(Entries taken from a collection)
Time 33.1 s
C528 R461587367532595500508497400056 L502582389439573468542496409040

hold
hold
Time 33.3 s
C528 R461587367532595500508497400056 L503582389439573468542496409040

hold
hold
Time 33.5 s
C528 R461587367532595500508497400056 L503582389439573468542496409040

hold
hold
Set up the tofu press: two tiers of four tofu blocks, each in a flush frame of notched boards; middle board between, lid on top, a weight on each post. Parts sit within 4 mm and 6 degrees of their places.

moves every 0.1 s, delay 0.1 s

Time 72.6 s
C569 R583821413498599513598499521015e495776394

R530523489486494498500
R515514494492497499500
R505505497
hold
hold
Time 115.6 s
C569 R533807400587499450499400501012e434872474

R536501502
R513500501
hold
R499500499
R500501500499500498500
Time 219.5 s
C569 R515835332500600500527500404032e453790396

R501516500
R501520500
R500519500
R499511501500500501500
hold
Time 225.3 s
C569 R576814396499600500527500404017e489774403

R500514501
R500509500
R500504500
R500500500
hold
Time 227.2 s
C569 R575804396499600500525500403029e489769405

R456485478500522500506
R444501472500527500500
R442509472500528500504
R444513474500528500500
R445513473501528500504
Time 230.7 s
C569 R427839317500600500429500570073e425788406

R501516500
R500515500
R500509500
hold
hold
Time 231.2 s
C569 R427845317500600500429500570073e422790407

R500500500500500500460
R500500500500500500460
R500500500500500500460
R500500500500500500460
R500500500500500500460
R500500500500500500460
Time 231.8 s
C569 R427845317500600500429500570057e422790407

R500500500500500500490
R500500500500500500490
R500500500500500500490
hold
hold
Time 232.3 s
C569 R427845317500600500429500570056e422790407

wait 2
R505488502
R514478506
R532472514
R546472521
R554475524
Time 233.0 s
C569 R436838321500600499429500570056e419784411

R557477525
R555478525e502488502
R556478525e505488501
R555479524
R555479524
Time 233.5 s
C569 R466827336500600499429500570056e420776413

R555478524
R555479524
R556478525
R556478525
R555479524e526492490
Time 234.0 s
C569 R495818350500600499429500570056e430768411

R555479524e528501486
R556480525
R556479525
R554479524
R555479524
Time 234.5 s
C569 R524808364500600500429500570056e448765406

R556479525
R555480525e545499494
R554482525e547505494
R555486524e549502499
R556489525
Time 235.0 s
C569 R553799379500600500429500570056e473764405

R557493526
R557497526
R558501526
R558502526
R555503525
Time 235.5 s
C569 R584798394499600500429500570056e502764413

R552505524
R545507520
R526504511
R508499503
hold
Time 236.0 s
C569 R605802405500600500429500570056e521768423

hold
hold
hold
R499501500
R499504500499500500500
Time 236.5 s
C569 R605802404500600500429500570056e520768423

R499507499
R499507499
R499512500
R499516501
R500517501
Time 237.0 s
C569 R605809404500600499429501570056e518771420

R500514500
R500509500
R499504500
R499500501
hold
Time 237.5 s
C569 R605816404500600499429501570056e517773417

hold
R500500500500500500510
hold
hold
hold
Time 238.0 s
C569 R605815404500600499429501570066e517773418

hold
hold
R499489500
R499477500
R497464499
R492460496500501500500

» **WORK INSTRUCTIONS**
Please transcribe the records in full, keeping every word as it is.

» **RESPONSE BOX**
Time 33.1 s
C528 R461587367532595500508497400056 L502582389439573468542496409040

hold
hold
Time 33.3 s
C528 R461587367532595500508497400056 L503582389439573468542496409040

hold
hold
Time 33.5 s
C528 R461587367532595500508497400056 L503582389439573468542496409040

hold
hold
Set up the tofu press: two tiers of four tofu blocks, each in a flush frame of notched boards; middle board between, lid on top, a weight on each post. Parts sit within 4 mm and 6 degrees of their places.

moves every 0.1 s, delay 0.1 s

Time 72.6 s
C569 R583821413498599513598499521015e495776394

R530523489486494498500
R515514494492497499500
R505505497
hold
hold
Time 115.6 s
C569 R533807400587499450499400501012e434872474

R536501502
R513500501
hold
R499500499
R500501500499500498500
Time 219.5 s
C569 R515835332500600500527500404032e453790396

R501516500
R501520500
R500519500
R499511501500500501500
hold
Time 225.3 s
C569 R576814396499600500527500404017e489774403

R500514501
R500509500
R500504500
R500500500
hold
Time 227.2 s
C569 R575804396499600500525500403029e489769405

R456485478500522500506
R444501472500527500500
R442509472500528500504
R444513474500528500500
R445513473501528500504
Time 230.7 s
C569 R427839317500600500429500570073e425788406

R501516500
R500515500
R500509500
hold
hold
Time 231.2 s
C569 R427845317500600500429500570073e422790407

R500500500500500500460
R500500500500500500460
R500500500500500500460
R500500500500500500460
R500500500500500500460
R500500500500500500460
Time 231.8 s
C569 R427845317500600500429500570057e422790407

R500500500500500500490
R500500500500500500490
R500500500500500500490
hold
hold
Time 232.3 s
C569 R427845317500600500429500570056e422790407

wait 2
R505488502
R514478506
R532472514
R546472521
R554475524
Time 233.0 s
C569 R436838321500600499429500570056e419784411

R557477525
R555478525e502488502
R556478525e505488501
R555479524
R555479524
Time 233.5 s
C569 R466827336500600499429500570056e420776413

R555478524
R555479524
R556478525
R556478525
R555479524e526492490
Time 234.0 s
C569 R495818350500600499429500570056e430768411

R555479524e528501486
R556480525
R556479525
R554479524
R555479524
Time 234.5 s
C569 R524808364500600500429500570056e448765406

R556479525
R555480525e545499494
R554482525e547505494
R555486524e549502499
R556489525
Time 235.0 s
C569 R553799379500600500429500570056e473764405

R557493526
R557497526
R558501526
R558502526
R555503525
Time 235.5 s
C569 R584798394499600500429500570056e502764413

R552505524
R545507520
R526504511
R508499503
hold
Time 236.0 s
C569 R605802405500600500429500570056e521768423

hold
hold
hold
R499501500
R499504500499500500500
Time 236.5 s
C569 R605802404500600500429500570056e520768423

R499507499
R499507499
R499512500
R499516501
R500517501
Time 237.0 s
C569 R605809404500600499429501570056e518771420

R500514500
R500509500
R499504500
R499500501
hold
Time 237.5 s
C569 R605816404500600499429501570056e517773417

hold
R500500500500500500510
hold
hold
hold
Time 238.0 s
C569 R605815404500600499429501570066e517773418

hold
hold
R499489500
R499477500
R497464499
R492460496500501500500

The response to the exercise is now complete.